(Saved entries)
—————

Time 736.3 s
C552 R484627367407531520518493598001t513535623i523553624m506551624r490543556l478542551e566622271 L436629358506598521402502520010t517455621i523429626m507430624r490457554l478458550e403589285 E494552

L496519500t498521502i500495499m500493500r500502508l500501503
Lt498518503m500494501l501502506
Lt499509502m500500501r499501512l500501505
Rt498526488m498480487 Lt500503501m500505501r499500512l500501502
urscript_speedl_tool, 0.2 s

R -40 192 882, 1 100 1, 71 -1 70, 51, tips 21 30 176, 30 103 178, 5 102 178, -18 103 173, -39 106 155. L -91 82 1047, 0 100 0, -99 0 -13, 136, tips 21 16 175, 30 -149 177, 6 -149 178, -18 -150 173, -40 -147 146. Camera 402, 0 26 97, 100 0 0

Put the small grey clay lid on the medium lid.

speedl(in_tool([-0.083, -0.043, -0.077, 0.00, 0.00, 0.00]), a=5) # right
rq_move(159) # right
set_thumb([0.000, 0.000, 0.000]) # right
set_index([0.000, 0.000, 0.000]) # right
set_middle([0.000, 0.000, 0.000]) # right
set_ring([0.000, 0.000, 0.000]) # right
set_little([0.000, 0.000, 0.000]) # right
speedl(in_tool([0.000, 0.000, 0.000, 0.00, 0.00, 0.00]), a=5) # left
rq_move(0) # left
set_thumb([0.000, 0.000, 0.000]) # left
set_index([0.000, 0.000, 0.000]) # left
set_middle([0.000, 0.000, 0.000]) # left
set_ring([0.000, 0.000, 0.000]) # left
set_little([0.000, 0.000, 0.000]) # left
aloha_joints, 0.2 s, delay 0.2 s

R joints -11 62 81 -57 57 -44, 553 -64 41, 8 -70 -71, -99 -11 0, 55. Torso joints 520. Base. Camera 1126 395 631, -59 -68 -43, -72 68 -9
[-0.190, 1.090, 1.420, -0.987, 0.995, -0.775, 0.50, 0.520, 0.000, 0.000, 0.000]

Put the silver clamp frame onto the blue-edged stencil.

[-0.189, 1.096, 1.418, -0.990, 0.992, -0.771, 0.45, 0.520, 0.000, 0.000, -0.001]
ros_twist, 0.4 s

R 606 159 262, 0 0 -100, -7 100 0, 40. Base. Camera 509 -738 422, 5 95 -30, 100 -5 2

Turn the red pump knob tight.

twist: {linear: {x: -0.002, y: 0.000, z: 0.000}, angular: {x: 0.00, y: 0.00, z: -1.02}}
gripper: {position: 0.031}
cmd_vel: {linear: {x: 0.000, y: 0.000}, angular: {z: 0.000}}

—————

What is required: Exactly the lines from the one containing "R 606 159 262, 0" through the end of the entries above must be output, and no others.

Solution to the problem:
R 606 159 262, 0 0 -100, -7 100 0, 40. Base. Camera 509 -738 422, 5 95 -30, 100 -5 2

Turn the red pump knob tight.

twist: {linear: {x: -0.002, y: 0.000, z: 0.000}, angular: {x: 0.00, y: 0.00, z: -1.02}}
gripper: {position: 0.031}
cmd_vel: {linear: {x: 0.000, y: 0.000}, angular: {z: 0.000}}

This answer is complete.